En 2014, devant de la McDo de la Gare du Nord, un ancien légionnaire a été attaqué par un dealer. Accompagné de sa petite amie, il n’a eu que quelques secondes pour prendre une décision sachant que la fuite était impossible. Il faisait nuit. Blessé à la main, il a eu le courage nécessaire pour se saisir du couteau de son agresseur et de le retourner contre lui. La bagarre s’est soldée par la mort de l’assaillant. S’en sont suivis quatre ans de procédure pénale où le soldat a dû expliquer pourquoi il a préféré la vie à la mort. En cour d’assises, l’avocate générale a requis contre lui une peine de cinq ans de prison avec sursis ! Heureusement, elle n’a pas été suivie et le légionnaire a fini par être acquitté.

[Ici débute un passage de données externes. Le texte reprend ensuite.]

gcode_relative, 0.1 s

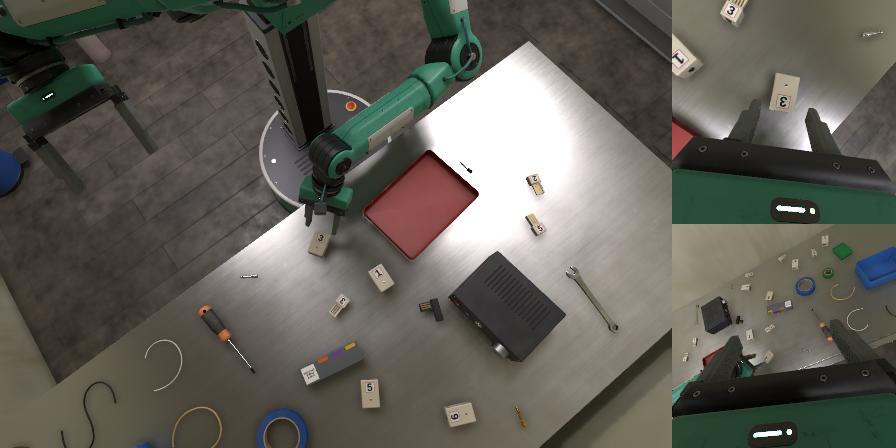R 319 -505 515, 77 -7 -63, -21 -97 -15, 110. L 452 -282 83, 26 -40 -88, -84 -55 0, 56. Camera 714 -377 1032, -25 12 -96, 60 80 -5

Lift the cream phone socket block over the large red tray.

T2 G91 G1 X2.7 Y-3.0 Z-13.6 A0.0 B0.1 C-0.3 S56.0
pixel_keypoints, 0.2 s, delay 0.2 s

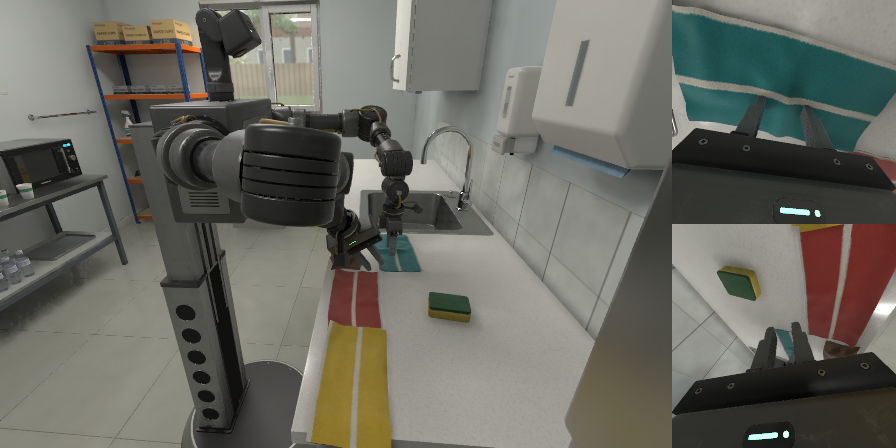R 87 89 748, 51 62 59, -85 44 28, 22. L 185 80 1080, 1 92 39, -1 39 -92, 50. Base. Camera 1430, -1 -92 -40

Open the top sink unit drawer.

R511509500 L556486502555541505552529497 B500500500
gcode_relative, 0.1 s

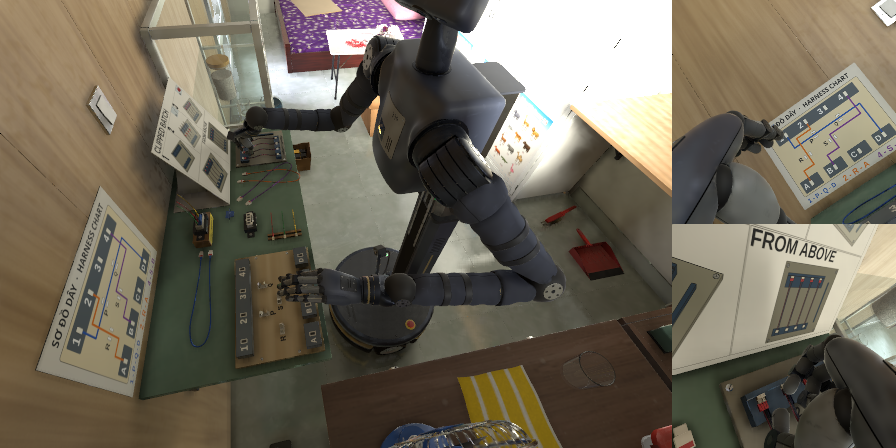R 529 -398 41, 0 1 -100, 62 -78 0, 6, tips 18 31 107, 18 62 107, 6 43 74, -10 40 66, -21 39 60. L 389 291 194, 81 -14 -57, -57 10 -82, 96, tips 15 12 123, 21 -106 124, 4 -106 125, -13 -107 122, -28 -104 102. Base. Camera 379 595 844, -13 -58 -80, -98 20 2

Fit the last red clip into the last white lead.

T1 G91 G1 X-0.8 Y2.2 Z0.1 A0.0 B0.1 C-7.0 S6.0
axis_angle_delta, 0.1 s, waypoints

La barbarie naît de la civilisation
Les droits de l’homme ont perdu leur légitimité en abandonnant le bien commun. Ils ont cessé d’être humanistes en tournant le dos à la nature humaine et à la condition humaine. Depuis, ils flottent dans l’air sans emprise sur la réalité. Ils sont là, visibles de tous comme une vapeur estivale au bord de la plage. Bientôt un vent violent, surgi de nulle part, les balayera, d’un souffle.
Un jour ou l’autre, les citoyens finiront par réagir et feront vaciller l’Etat de Droit et la civilisation des mœurs : ce n’est pas la justice qu’ils exigeront mais la vengeance, la punition collective et le châtiment physique. La bascule aura lieu suite à un ou plusieurs faits divers retentissants où des parents seront obligés de sauver leur progéniture eux-mêmes, sans pouvoir compter sur une police aux mains enchaînées par la Ligue de la Vertu droit-de-l’hommiste.
Quand les moutons sonneront la fin de la récréation, l’Etat se réveillera et rentrera en scène pour éliminer les loups. Il le fera pour se protéger lui-même car sa pérennité, en tant qu’être collectif dépend du consentement des citoyens. Ce consentement est la clef de voute de la civilisation française où l’Etat est « nourri » par la société (grâce aux impôts) en contrepartie de la protection et de la bonne gouvernance.
L’égarement des civilisés rend possible l’impensable. La barbarie naît de la civilisation.
Pour le moment, les Français ne font rien. Leur apathie est rageante mais elle s’explique facilement. Ils attendent que l’Etat fasse le premier pas. Cet Etat protecteur et bienveillant qui a conduit la société sur le chemin des Trente Glorieuses et de la redistribution des fruits de la croissance. Les gens croient que la haute fonction publique viendra, tôt ou tard, à leur secours. Alors, ils ne se rebellent pas.
L’Etat lui navigue à vue. Il sait que tout va mal mais n’ose pas prendre les choses en main. Les séquelles de la guerre d’Algérie, la dernière fois que l’administration civile et militaire a osé dire non aux politiciens, hantent toujours les esprits.
Comme tout réveil brusque, comme tout sursaut provoqué par le bruit des vitres cassés au milieu de la nuit, le retour de la force sera brutal. L’excès répondra à l’excès.
Pour un nouvel humanisme
Malgré tout, la France aura de la chance dans son malheur. Ses Rois et leurs héritiers républicains (de Napoléon à De Gaulle) lui ont légué un Etat puissant et ordonné. Une colonne vertébrale solide qui aidera le pays à traverser cette épreuve durant laquelle les droits de l’homme seront inévitablement mis entre parenthèses. L’intermède durera le temps qu’il faudra pour que les éléments déchaînés détruisent le paysage ancien. Une fois le terrain dégagé, une nouvelle réalité naîtra avec ses totems et ses tabous. Ses vertus et ses défauts aussi.
Préparer l’avenir est une urgence. Faire advenir un nouvel humanisme qui se préoccupe réellement de la nature humaine, sublime et déplorable en même temps. Un humanisme qui marie l’individuel et le collectif. Une nouvelle Renaissance en somme. Qui sera notre Erasme, notre Pic de La Mirandole et notre Pétrarque ? Ils sont peut-être déjà là, parmi nous, à l’œuvre dans leur cabinet à étudier et écrire. Si vous avez la chance de les croiser, faites, s’il vous plaît, ce qui est en votre pouvoir pour les aider à accomplir leur mission.